Diese Einsicht dämmert auch US-Politikern. Der Senat forderte Bush am Donnerstag formell auf, die Nato um Unterstützung zu ersuchen. Joseph Lieberman, demokratischer Senator und Befürworter des Irakkriegs, drängt auf die unverzügliche Bildung einer irakischen Übergangsregierung. Eine Internationale Monitoring-Agentur solle zudem sicherstellen, dass die Erlöse aus der Ölproduktion Bagdad tatsächlich zufließen.
Auch die ungeliebten Vereinten Nationen und die Franzosen werden plötzlich in Washington wieder salonfähig.
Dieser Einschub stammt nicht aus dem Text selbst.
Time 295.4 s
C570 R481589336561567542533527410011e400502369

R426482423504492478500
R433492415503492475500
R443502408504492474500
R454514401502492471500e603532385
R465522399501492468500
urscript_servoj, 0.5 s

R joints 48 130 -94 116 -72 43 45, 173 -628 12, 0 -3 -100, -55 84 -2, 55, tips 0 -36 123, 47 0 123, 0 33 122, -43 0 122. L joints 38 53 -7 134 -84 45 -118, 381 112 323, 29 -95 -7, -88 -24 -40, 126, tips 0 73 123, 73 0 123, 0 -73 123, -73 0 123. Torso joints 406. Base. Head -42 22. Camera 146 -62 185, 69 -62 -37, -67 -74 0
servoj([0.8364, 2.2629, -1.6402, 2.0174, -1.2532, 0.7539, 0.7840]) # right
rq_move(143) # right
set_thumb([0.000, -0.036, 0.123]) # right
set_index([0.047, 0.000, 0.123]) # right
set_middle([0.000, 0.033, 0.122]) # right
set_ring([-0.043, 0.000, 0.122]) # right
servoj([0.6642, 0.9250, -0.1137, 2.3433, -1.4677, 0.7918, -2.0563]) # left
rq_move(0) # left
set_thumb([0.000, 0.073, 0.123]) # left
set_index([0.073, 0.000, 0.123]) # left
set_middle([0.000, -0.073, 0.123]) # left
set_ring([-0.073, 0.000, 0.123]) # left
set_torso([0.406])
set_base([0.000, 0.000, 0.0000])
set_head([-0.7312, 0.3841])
Für kommende Woche hat Bush UNO-Generalsekretär Kofi Annan ins Weiße Haus geladen. Frankreich, so wird laut nachgedacht, könne doch die Wasserversorgung im Irak wieder reparieren, schließlich habe das Land die Infrastruktur maßgeblich aufgebaut. Und auch nach Geld, Soldaten und Expertise aus Deutschland wird geschielt.
Wenn sich das Weiße Haus Pat Roberts Einschätzung zu Eigen macht, wonach „die nächsten hundert Tage über den Erfolg im Irak entscheiden“, der Guerillakrieg weiter eskaliert, US-Soldaten weiterhin sterben und Bush sich immer neuen Vorwürfen ausgesetzt sieht, in der Frage der Kriegslegitimation gelogen zu haben, darf man gespannt sein, zu welchen Befreiungsschlägen die US-Regierung ausholen wird.